On my backend server, I can see 100+ TCP connection is setup from front end server backend.
root@USEastVM01:/home/sysadmin# netstat -anotp | grep "TIME_WAIT"
tcp6 0 0 10.0.1.4:443 147.243.0.13:42696 TIME_WAIT - timewait (16.51/0/0)
tcp6 0 0 10.0.1.4:443 147.243.84.76:26251 TIME_WAIT - timewait (21.72/0/0)
tcp6 0 0 10.0.1.4:443 147.243.156.76:48085 TIME_WAIT - timewait (13.66/0/0)
tcp6 0 0 10.0.1.4:443 147.243.156.77:59123 TIME_WAIT - timewait (40.67/0/0)
tcp6 0 0 10.0.1.4:443 147.243.86.213:14378 TIME_WAIT - timewait (55.70/0/0)
tcp6 0 0 10.0.1.4:443 147.243.71.13:58581 TIME_WAIT - timewait (31.26/0/0)
tcp6 0 0 10.0.1.4:443 147.243.84.205:54551 TIME_WAIT - timewait (37.13/0/0)
tcp6 0 0 10.0.1.4:443 147.243.84.242:20154 TIME_WAIT - timewait (25.32/0/0)
tcp6 0 0 10.0.1.4:443 147.243.72.13:28003 TIME_WAIT - timewait (15.88/0/0)
tcp6 0 0 10.0.1.4:443 147.243.143.176:16429 TIME_WAIT - timewait (50.66/0/0)
tcp6 0 0 10.0.1.4:443 147.243.6.140:63666 TIME_WAIT - timewait (4.17/0/0)
tcp6 0 0 10.0.1.4:443 147.243.71.46:35764 TIME_WAIT - timewait (46.87/0/0)
tcp6 0 0 10.0.1.4:443 147.243.132.15:55608 TIME_WAIT - timewait (36.93/0/0)
tcp6 0 0 10.0.1.4:443 147.243.5.180:28250 TIME_WAIT - timewait (47.98/0/0)
tcp6 0 0 10.0.1.4:443 147.243.78.115:37737 TIME_WAIT - timewait (51.34/0/0)
tcp6 0 0 10.0.1.4:443 147.243.70.179:12328 TIME_WAIT - timewait (19.40/0/0)
tcp6 0 0 10.0.1.4:443 147.243.84.109:12150 TIME_WAIT - timewait (50.88/0/0)
tcp6 0 0 10.0.1.4:443 147.243.4.244:48547 TIME_WAIT - timewait (50.86/0/0)
tcp6 0 0 10.0.1.4:443 147.243.16.237:19744 TIME_WAIT - timewait (35.79/0/0)
tcp6 0 0 10.0.1.4:443 147.243.148.46:42466 TIME_WAIT - timewait (41.03/0/0)
tcp6 0 0 10.0.1.4:443 147.243.70.206:31842 TIME_WAIT - timewait (52.31/0/0)
tcp6 0 0 10.0.1.4:443 147.243.128.18:21714 TIME_WAIT - timewait (14.34/0/0)
tcp6 0 0 10.0.1.4:443 147.243.128.19:61894 TIME_WAIT - timewait (41.36/0/0)

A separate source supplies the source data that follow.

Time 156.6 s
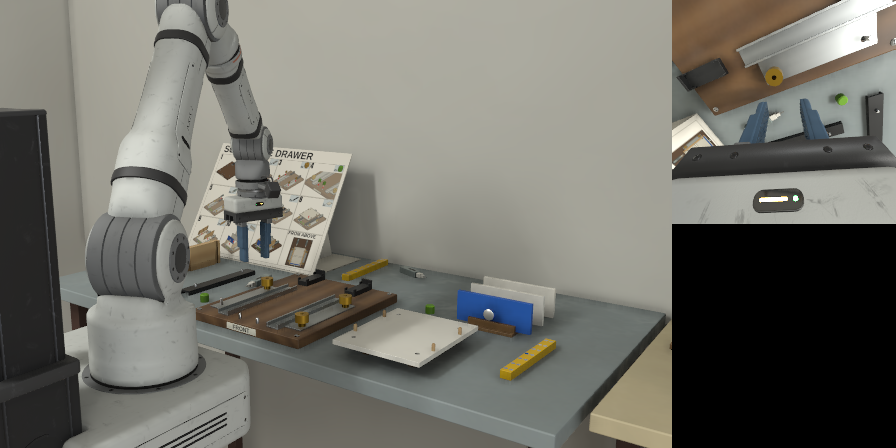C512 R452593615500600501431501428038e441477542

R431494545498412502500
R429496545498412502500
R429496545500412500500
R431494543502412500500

tcp6 0 0 10.0.1.4:443 147.243.5.179:39019 TIME_WAIT - timewait (20.92/0/0)
tcp6 0 0 10.0.1.4:443 147.243.70.204:51396 TIME_WAIT - timewait (0.00/0/0)
tcp6 0 0 10.0.1.4:443 147.243.3.16:45403 TIME_WAIT - timewait (41.64/0/0)
...
Those connection will be used when request is from end users.
I run Apache Bench test with same pressure, 10 concurrent and total 100 connection.
Then we increase the 10X pressure for testing. The result is still very good.
Even the concurrent connection is 100 per second, front end server will handle all those connection. Backend server will only see few TCP connection is in "TCP-ESTABLISHED" state.
root@USEastVM01:/home/sysadmin# netstat -anotp | grep "ESTABLISHED"
tcp6 0 258 10.0.1.4:443 147.243.9.139:57115 ESTABLISHED 11675/apache2 on (0.55/0/0)
tcp6 0 258 10.0.1.4:443 147.243.81.242:21903 ESTABLISHED 11648/apache2 on (0.63/0/0)
This will save backend server TCP connection resource.